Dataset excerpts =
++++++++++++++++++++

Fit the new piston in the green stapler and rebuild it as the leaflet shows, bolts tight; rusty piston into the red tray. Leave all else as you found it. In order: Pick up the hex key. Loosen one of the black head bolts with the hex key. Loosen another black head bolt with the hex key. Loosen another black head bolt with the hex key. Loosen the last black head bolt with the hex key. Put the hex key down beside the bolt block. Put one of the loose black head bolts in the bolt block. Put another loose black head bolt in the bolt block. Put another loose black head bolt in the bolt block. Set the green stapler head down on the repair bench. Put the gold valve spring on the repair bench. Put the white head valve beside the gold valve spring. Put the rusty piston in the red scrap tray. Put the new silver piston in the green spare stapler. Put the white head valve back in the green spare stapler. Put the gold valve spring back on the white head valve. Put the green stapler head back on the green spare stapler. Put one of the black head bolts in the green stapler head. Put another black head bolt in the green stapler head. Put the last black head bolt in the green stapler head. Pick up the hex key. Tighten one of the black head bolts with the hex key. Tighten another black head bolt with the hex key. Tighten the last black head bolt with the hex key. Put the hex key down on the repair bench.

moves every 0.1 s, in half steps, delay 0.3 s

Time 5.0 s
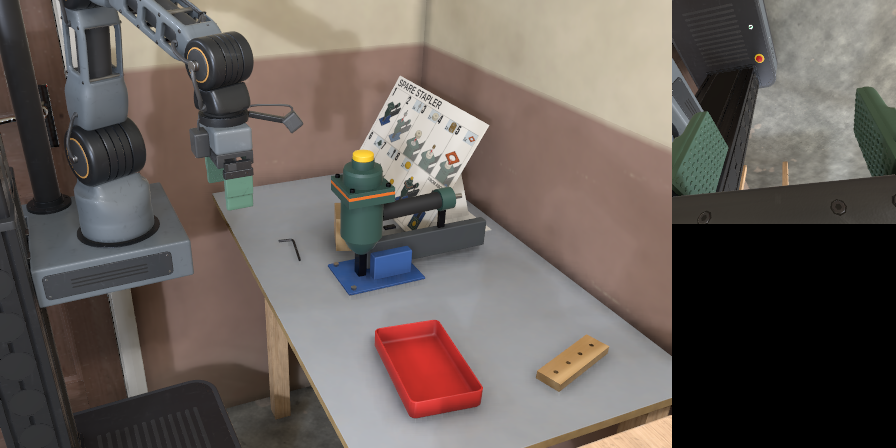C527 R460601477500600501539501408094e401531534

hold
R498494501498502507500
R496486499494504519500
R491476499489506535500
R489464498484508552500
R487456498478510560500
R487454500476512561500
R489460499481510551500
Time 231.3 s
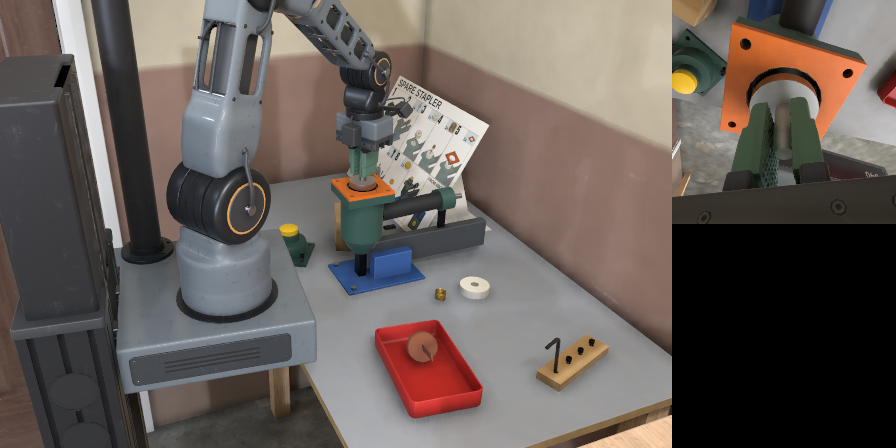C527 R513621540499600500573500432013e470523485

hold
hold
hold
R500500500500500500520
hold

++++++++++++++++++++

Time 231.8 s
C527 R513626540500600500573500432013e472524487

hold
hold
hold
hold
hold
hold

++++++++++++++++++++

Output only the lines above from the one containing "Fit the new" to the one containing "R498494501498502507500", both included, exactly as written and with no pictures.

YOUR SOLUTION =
Fit the new piston in the green stapler and rebuild it as the leaflet shows, bolts tight; rusty piston into the red tray. Leave all else as you found it. In order: Pick up the hex key. Loosen one of the black head bolts with the hex key. Loosen another black head bolt with the hex key. Loosen another black head bolt with the hex key. Loosen the last black head bolt with the hex key. Put the hex key down beside the bolt block. Put one of the loose black head bolts in the bolt block. Put another loose black head bolt in the bolt block. Put another loose black head bolt in the bolt block. Set the green stapler head down on the repair bench. Put the gold valve spring on the repair bench. Put the white head valve beside the gold valve spring. Put the rusty piston in the red scrap tray. Put the new silver piston in the green spare stapler. Put the white head valve back in the green spare stapler. Put the gold valve spring back on the white head valve. Put the green stapler head back on the green spare stapler. Put one of the black head bolts in the green stapler head. Put another black head bolt in the green stapler head. Put the last black head bolt in the green stapler head. Pick up the hex key. Tighten one of the black head bolts with the hex key. Tighten another black head bolt with the hex key. Tighten the last black head bolt with the hex key. Put the hex key down on the repair bench.

moves every 0.1 s, in half steps, delay 0.3 s

Time 5.0 s
C527 R460601477500600501539501408094e401531534

hold
R498494501498502507500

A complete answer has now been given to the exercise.